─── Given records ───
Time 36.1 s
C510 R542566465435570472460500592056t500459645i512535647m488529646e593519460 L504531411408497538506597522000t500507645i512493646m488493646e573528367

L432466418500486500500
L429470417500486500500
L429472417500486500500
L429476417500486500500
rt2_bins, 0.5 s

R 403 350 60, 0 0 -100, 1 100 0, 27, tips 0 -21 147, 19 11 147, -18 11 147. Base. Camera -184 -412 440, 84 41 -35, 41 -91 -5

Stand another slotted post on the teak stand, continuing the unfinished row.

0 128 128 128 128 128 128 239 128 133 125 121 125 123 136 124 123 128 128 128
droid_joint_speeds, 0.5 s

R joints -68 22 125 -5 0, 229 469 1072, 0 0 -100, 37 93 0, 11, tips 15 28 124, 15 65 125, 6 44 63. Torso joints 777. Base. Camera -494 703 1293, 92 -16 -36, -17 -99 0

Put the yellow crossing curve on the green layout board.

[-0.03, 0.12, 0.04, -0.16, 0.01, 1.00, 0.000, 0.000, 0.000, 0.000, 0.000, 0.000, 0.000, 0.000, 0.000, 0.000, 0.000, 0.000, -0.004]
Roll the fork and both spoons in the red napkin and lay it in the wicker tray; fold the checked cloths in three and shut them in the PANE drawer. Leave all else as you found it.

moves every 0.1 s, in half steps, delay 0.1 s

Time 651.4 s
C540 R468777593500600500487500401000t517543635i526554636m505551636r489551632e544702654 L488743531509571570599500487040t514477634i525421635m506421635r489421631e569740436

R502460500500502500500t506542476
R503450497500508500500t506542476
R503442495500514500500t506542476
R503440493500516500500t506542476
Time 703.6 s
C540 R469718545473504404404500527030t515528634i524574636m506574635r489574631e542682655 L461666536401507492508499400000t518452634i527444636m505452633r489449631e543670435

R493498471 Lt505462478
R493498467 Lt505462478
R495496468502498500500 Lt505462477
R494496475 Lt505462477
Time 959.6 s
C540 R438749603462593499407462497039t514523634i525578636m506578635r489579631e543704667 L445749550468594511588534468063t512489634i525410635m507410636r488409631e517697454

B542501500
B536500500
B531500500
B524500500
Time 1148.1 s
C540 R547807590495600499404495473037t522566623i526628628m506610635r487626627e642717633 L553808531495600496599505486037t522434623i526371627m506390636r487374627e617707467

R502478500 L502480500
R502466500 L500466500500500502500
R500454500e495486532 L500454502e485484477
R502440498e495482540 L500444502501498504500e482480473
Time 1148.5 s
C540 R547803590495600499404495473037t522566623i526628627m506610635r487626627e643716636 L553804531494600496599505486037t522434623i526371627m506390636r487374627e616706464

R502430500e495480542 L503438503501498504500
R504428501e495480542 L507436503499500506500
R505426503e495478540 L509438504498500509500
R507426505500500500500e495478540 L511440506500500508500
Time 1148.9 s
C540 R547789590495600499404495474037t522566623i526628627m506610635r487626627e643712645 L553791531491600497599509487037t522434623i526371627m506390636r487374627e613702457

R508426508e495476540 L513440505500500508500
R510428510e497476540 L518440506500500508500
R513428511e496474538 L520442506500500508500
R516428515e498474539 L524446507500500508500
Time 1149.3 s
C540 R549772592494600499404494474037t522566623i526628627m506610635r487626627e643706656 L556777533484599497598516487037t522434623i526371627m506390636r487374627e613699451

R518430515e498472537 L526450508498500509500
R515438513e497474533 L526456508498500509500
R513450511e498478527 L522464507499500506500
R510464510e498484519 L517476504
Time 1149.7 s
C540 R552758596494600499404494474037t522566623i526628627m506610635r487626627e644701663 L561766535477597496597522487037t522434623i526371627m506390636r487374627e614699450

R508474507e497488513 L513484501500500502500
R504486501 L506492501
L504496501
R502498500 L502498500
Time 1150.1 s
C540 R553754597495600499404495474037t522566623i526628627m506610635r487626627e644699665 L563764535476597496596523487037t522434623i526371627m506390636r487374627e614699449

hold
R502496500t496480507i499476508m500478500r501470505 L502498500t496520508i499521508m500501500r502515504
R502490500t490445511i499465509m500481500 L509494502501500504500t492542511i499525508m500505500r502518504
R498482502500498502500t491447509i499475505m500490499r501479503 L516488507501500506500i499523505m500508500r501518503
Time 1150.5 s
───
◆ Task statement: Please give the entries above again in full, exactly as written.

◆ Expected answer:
Time 36.1 s
C510 R542566465435570472460500592056t500459645i512535647m488529646e593519460 L504531411408497538506597522000t500507645i512493646m488493646e573528367

L432466418500486500500
L429470417500486500500
L429472417500486500500
L429476417500486500500
rt2_bins, 0.5 s

R 403 350 60, 0 0 -100, 1 100 0, 27, tips 0 -21 147, 19 11 147, -18 11 147. Base. Camera -184 -412 440, 84 41 -35, 41 -91 -5

Stand another slotted post on the teak stand, continuing the unfinished row.

0 128 128 128 128 128 128 239 128 133 125 121 125 123 136 124 123 128 128 128
droid_joint_speeds, 0.5 s

R joints -68 22 125 -5 0, 229 469 1072, 0 0 -100, 37 93 0, 11, tips 15 28 124, 15 65 125, 6 44 63. Torso joints 777. Base. Camera -494 703 1293, 92 -16 -36, -17 -99 0

Put the yellow crossing curve on the green layout board.

[-0.03, 0.12, 0.04, -0.16, 0.01, 1.00, 0.000, 0.000, 0.000, 0.000, 0.000, 0.000, 0.000, 0.000, 0.000, 0.000, 0.000, 0.000, -0.004]
Roll the fork and both spoons in the red napkin and lay it in the wicker tray; fold the checked cloths in three and shut them in the PANE drawer. Leave all else as you found it.

moves every 0.1 s, in half steps, delay 0.1 s

Time 651.4 s
C540 R468777593500600500487500401000t517543635i526554636m505551636r489551632e544702654 L488743531509571570599500487040t514477634i525421635m506421635r489421631e569740436

R502460500500502500500t506542476
R503450497500508500500t506542476
R503442495500514500500t506542476
R503440493500516500500t506542476
Time 703.6 s
C540 R469718545473504404404500527030t515528634i524574636m506574635r489574631e542682655 L461666536401507492508499400000t518452634i527444636m505452633r489449631e543670435

R493498471 Lt505462478
R493498467 Lt505462478
R495496468502498500500 Lt505462477
R494496475 Lt505462477
Time 959.6 s
C540 R438749603462593499407462497039t514523634i525578636m506578635r489579631e543704667 L445749550468594511588534468063t512489634i525410635m507410636r488409631e517697454

B542501500
B536500500
B531500500
B524500500
Time 1148.1 s
C540 R547807590495600499404495473037t522566623i526628628m506610635r487626627e642717633 L553808531495600496599505486037t522434623i526371627m506390636r487374627e617707467

R502478500 L502480500
R502466500 L500466500500500502500
R500454500e495486532 L500454502e485484477
R502440498e495482540 L500444502501498504500e482480473
Time 1148.5 s
C540 R547803590495600499404495473037t522566623i526628627m506610635r487626627e643716636 L553804531494600496599505486037t522434623i526371627m506390636r487374627e616706464

R502430500e495480542 L503438503501498504500
R504428501e495480542 L507436503499500506500
R505426503e495478540 L509438504498500509500
R507426505500500500500e495478540 L511440506500500508500
Time 1148.9 s
C540 R547789590495600499404495474037t522566623i526628627m506610635r487626627e643712645 L553791531491600497599509487037t522434623i526371627m506390636r487374627e613702457

R508426508e495476540 L513440505500500508500
R510428510e497476540 L518440506500500508500
R513428511e496474538 L520442506500500508500
R516428515e498474539 L524446507500500508500
Time 1149.3 s
C540 R549772592494600499404494474037t522566623i526628627m506610635r487626627e643706656 L556777533484599497598516487037t522434623i526371627m506390636r487374627e613699451

R518430515e498472537 L526450508498500509500
R515438513e497474533 L526456508498500509500
R513450511e498478527 L522464507499500506500
R510464510e498484519 L517476504
Time 1149.7 s
C540 R552758596494600499404494474037t522566623i526628627m506610635r487626627e644701663 L561766535477597496597522487037t522434623i526371627m506390636r487374627e614699450

R508474507e497488513 L513484501500500502500
R504486501 L506492501
L504496501
R502498500 L502498500
Time 1150.1 s
C540 R553754597495600499404495474037t522566623i526628627m506610635r487626627e644699665 L563764535476597496596523487037t522434623i526371627m506390636r487374627e614699449

hold
R502496500t496480507i499476508m500478500r501470505 L502498500t496520508i499521508m500501500r502515504
R502490500t490445511i499465509m500481500 L509494502501500504500t492542511i499525508m500505500r502518504
R498482502500498502500t491447509i499475505m500490499r501479503 L516488507501500506500i499523505m500508500r501518503
Time 1150.5 s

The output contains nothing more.